著者はダークマターの専門家。こう述べている。「私たちが二五年前におこなった提案と計算が、世界規模で盛んなダークマター探しを促し、最近では思わせぶりな検出の兆候を生み出している」と。
この「思わせぶりな検出」とはどのようなものか、第八章「検出したという主張 本物なのか?」で詳細に説明している。ここが本書の読みどころ。検出装置についての詳しい説明を交えながら述べている。

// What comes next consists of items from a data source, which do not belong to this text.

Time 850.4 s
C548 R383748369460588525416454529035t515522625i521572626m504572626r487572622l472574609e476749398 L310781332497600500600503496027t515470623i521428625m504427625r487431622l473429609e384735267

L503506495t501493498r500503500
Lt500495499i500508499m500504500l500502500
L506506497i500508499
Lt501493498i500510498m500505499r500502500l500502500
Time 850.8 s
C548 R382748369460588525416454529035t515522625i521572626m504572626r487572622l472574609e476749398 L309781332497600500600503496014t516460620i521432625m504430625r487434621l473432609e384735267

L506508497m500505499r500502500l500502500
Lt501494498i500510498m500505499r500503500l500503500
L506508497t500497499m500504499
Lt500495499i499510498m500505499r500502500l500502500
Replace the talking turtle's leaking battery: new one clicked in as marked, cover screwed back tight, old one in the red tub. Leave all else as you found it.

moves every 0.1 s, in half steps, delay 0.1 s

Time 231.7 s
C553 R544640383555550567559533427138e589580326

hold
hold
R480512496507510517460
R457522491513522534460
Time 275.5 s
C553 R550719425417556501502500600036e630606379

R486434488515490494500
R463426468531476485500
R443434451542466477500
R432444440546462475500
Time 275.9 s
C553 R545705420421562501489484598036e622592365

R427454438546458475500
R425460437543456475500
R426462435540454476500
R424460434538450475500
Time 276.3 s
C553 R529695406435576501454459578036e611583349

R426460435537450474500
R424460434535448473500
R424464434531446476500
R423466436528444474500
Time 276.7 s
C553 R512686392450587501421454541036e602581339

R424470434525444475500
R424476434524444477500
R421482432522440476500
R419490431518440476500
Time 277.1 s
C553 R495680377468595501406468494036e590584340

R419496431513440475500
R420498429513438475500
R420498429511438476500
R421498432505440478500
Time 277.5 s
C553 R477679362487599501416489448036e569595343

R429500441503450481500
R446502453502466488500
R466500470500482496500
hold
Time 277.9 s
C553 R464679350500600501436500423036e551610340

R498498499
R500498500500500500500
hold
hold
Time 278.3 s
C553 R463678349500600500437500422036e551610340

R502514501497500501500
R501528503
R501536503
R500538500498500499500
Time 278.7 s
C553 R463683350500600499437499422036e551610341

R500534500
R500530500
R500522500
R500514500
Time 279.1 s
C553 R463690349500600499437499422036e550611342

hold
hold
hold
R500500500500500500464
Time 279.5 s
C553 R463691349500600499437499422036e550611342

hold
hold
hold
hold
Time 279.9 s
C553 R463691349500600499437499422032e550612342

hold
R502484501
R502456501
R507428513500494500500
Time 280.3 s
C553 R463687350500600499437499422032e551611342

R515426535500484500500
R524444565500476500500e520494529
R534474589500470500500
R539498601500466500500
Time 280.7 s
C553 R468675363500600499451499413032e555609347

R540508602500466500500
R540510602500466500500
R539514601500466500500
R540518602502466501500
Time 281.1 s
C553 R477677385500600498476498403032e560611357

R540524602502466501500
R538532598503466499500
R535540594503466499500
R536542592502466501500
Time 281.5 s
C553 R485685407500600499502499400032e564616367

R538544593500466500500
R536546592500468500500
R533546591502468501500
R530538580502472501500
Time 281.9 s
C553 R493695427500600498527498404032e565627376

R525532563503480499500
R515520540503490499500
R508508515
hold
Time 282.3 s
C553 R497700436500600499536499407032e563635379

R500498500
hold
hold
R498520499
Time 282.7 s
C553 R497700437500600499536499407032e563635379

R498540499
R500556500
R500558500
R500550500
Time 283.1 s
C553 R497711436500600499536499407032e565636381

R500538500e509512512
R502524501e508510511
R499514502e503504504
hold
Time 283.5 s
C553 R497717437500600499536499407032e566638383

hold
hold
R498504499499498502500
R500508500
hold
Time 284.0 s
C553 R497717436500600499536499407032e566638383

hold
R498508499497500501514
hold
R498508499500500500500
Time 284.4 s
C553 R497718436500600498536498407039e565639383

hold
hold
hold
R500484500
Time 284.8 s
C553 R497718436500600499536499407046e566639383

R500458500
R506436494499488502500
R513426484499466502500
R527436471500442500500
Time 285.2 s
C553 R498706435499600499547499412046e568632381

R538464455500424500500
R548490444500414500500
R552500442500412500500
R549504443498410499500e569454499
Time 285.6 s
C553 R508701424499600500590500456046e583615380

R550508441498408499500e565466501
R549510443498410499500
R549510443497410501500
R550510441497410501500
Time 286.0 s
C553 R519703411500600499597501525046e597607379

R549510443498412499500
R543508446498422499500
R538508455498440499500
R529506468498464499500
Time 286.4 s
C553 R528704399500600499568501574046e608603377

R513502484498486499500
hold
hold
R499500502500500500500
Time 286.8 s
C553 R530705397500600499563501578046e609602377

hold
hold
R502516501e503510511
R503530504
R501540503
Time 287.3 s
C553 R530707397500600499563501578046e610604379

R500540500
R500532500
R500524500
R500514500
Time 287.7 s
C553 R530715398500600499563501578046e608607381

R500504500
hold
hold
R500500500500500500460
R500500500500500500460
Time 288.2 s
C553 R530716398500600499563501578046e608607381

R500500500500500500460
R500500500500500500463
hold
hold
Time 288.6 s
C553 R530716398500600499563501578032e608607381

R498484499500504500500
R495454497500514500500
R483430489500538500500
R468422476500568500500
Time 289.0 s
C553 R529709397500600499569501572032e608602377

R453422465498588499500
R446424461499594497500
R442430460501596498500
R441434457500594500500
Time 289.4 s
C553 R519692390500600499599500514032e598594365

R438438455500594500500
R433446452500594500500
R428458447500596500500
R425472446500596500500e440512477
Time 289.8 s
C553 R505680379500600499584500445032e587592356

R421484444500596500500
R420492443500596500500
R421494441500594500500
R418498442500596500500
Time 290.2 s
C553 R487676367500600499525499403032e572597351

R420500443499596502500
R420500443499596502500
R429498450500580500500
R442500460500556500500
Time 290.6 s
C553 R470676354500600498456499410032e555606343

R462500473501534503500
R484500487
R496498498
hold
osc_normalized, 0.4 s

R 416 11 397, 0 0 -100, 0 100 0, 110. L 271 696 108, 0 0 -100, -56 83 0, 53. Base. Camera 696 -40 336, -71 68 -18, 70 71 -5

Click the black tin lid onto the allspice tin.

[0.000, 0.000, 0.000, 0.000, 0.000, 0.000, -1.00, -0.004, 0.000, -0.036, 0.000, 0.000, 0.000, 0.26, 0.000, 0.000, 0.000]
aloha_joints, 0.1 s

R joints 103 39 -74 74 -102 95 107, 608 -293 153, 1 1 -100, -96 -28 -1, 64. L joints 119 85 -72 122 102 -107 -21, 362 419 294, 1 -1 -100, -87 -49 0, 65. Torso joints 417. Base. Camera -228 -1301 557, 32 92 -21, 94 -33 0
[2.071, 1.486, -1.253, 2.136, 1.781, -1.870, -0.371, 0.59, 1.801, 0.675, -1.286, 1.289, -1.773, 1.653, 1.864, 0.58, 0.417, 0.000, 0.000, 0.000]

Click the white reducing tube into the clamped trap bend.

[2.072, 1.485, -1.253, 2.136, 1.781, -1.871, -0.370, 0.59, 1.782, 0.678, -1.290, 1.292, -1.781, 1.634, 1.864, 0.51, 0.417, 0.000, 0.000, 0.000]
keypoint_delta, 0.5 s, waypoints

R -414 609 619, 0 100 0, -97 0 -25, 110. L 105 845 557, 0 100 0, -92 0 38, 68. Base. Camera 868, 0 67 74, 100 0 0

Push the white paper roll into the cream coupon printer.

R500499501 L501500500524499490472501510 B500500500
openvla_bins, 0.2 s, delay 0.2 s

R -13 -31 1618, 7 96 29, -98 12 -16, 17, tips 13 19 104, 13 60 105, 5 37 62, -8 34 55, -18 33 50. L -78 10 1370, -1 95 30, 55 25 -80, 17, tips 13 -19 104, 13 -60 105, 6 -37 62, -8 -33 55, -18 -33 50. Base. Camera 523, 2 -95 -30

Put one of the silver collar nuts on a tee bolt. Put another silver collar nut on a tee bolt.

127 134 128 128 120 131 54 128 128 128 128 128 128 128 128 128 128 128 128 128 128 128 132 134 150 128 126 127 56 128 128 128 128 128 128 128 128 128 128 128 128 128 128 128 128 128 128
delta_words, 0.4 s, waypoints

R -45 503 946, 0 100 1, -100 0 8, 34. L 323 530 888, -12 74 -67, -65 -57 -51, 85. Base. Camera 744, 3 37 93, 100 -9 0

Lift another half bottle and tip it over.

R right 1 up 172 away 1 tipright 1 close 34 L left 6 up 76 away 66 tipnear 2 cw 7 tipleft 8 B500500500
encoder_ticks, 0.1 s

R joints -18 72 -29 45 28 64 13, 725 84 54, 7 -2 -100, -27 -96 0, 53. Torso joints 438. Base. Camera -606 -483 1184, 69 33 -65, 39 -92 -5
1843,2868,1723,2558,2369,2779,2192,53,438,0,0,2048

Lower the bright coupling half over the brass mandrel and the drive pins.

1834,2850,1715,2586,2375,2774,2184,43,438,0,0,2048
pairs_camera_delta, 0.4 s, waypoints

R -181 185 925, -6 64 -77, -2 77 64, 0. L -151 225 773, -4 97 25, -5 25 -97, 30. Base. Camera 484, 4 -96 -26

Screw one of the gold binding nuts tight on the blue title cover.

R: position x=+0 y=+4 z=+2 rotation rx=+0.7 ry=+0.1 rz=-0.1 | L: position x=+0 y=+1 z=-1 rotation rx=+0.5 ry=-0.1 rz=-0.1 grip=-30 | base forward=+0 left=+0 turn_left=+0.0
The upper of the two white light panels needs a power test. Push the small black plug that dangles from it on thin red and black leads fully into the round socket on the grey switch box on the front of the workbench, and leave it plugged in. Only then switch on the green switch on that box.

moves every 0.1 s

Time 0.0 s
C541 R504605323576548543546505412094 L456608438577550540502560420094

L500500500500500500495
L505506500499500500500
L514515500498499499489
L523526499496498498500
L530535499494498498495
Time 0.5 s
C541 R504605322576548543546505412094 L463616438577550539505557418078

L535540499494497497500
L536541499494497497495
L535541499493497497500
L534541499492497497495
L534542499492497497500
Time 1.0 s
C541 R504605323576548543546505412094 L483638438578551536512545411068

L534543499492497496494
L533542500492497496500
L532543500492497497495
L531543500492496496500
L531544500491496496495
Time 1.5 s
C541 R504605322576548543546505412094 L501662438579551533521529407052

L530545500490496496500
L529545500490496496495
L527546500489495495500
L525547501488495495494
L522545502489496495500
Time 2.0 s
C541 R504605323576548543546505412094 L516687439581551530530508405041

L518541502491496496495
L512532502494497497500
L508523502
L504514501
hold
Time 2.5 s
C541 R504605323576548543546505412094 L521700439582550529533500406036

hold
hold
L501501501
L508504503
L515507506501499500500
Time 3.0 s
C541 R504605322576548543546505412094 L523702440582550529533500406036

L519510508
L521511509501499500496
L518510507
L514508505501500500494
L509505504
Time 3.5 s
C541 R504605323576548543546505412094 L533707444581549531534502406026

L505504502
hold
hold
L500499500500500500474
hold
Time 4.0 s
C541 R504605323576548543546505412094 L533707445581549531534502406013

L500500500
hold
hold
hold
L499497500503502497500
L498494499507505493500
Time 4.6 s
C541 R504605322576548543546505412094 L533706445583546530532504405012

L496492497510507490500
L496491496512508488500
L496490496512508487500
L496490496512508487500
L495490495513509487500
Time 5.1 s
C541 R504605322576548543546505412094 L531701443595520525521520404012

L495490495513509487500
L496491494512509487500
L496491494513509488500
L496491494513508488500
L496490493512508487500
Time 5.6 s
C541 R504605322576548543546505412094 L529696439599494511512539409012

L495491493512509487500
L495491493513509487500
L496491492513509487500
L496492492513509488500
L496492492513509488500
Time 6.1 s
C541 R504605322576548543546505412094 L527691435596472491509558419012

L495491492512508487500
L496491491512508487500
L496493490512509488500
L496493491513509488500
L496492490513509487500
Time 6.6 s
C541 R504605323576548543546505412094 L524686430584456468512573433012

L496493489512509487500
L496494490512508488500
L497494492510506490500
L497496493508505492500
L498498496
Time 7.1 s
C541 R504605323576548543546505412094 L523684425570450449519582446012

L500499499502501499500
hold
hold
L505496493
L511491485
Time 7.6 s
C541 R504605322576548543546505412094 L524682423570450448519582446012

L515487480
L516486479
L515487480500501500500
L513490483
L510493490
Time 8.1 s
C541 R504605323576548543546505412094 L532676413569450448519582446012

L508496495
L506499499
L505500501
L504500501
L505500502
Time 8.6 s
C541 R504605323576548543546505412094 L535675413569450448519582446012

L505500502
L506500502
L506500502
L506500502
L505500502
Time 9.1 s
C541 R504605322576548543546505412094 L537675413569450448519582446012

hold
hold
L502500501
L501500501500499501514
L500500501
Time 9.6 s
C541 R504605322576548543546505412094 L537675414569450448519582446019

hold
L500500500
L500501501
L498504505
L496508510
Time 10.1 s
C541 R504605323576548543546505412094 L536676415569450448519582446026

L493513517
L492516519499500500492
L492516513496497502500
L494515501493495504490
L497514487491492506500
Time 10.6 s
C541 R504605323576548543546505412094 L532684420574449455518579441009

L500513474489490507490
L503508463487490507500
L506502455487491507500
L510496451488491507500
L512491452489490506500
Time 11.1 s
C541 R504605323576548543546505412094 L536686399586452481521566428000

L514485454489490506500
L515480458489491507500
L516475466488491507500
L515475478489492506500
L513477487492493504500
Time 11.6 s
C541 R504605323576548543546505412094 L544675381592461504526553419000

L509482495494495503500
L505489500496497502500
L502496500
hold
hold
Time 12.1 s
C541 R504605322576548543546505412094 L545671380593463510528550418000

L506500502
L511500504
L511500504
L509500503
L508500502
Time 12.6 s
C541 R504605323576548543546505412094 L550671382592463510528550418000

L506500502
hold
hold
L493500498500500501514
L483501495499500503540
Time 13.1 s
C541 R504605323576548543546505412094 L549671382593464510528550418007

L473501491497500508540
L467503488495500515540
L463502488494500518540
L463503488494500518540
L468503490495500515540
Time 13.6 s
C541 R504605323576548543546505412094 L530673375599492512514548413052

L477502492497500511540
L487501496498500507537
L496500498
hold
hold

そのまえの第七章では、「ダークマター探しの三つの方法」を紹介している。そのうちの一つは、ダークマターをつくりだすというもの。「LHCでの陽子衝突によってダークマター粒子が生成するかもしれず、それはさまざまな方法で特定できるはずだ」という。
CERNのLHC(大型ハドロンコライダー)といえば、ヒッグスボソンの発見が有名だ。これにまつわる解説が、第六章。
第五章では、ダークマター候補を紹介する。現在では否定されているものも含めて解説。「ほとんどの物理学者が見るところ、ダークマターの最有力候補は「弱い相互作用をする重い粒子」(WIMP)である」という。
第二章から第四章にはつぎのような話題がある。ダークマターの存在がどのようにして浮かび上がってきたのか、「宇宙の幾何構造」、「宇宙マイクロ波背景放射(CMB)」、「ビッグバン元素合成」など。
著者はこう述べる。「CMBでも元素合成の研究でも、宇宙の全エネルギー密度と通常物質の量とは食い違っており、そこから必然的に、宇宙の大部分は何か新しい風変わりな代物でできているという結論が導かれるのだ」と。
第一章は、著者のエピソードを披露することからはじめて、ダークマターについて概説する。第九章(最終章)は、「ダークエネルギーと宇宙の運命」について。
ひとこと
ダークマター(暗黒物質)についての入門書ではなく、より興味を深めるための一冊。